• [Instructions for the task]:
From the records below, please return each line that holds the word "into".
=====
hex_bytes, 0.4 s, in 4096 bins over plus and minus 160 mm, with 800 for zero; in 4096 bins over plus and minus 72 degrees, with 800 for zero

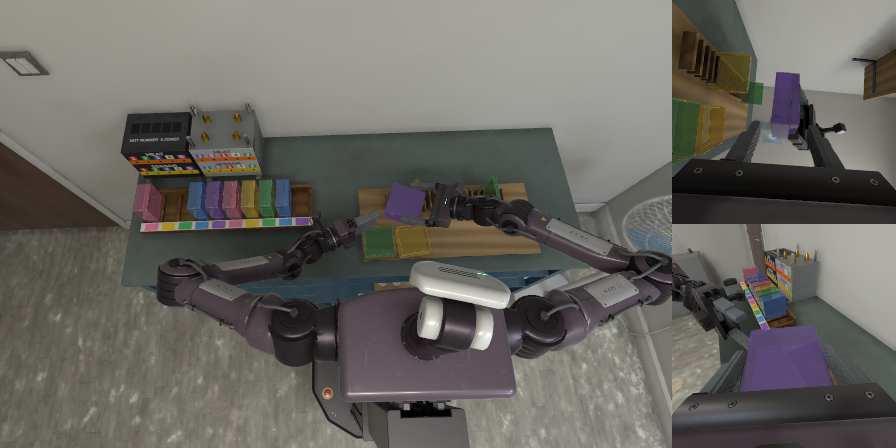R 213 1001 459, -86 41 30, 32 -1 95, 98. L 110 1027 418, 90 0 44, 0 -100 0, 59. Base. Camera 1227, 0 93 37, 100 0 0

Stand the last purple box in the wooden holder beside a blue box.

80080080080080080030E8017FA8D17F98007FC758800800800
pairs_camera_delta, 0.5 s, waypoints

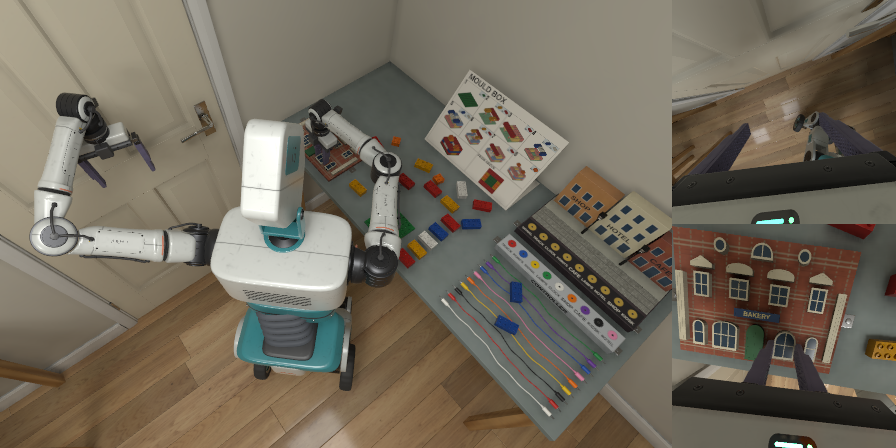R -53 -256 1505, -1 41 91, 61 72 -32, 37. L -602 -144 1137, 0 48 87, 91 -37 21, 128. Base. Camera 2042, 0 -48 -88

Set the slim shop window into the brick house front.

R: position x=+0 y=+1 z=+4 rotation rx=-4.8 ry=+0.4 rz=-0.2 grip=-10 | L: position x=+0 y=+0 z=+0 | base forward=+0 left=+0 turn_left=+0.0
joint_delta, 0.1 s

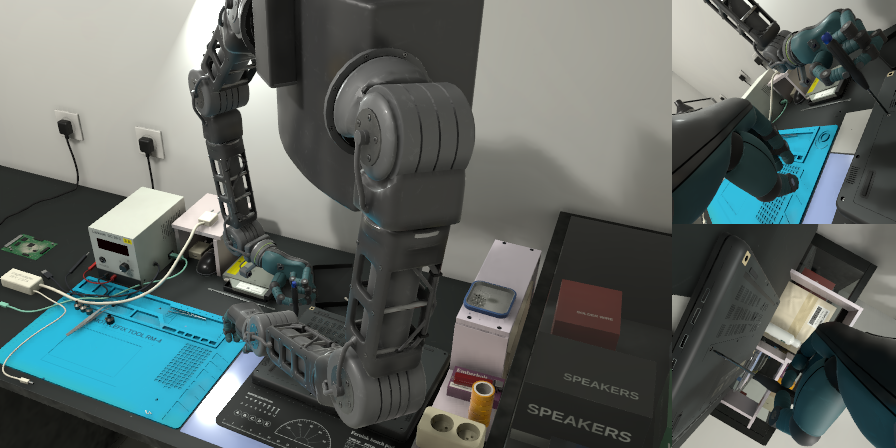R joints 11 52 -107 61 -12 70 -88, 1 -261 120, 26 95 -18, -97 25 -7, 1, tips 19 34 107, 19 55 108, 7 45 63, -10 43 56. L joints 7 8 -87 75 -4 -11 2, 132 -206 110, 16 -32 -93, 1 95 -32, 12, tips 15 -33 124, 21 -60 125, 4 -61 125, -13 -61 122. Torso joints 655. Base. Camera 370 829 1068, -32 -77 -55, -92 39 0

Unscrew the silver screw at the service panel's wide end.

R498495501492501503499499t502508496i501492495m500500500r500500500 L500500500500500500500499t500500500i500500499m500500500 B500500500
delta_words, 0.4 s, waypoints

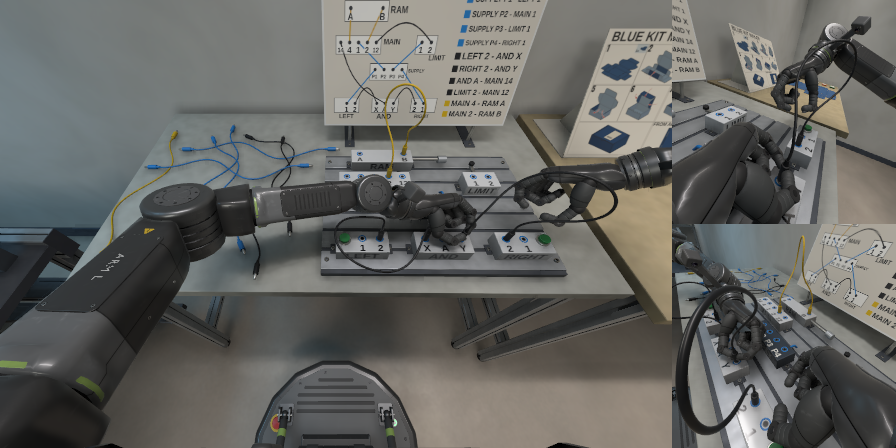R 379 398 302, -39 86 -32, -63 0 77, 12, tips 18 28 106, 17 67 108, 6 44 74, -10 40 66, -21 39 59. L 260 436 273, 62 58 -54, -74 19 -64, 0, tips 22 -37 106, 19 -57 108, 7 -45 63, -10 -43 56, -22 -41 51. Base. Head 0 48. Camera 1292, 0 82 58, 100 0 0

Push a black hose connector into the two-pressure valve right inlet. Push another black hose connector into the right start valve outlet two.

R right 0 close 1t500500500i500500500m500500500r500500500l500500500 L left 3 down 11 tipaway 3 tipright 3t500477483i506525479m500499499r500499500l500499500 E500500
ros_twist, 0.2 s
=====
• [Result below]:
Set the slim shop window into the brick house front.
Push a black hose connector into the two-pressure valve right inlet. Push another black hose connector into the right start valve outlet two.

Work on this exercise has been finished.